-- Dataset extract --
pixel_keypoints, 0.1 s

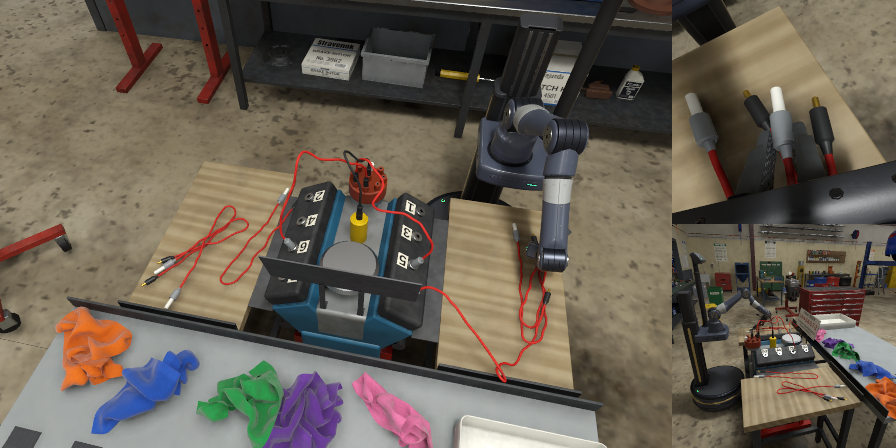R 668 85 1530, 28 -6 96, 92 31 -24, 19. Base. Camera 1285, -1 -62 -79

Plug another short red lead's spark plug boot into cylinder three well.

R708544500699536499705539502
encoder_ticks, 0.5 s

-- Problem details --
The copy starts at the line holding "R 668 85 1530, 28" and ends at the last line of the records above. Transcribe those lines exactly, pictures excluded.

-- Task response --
R 668 85 1530, 28 -6 96, 92 31 -24, 19. Base. Camera 1285, -1 -62 -79

Plug another short red lead's spark plug boot into cylinder three well.

R708544500699536499705539502
encoder_ticks, 0.5 s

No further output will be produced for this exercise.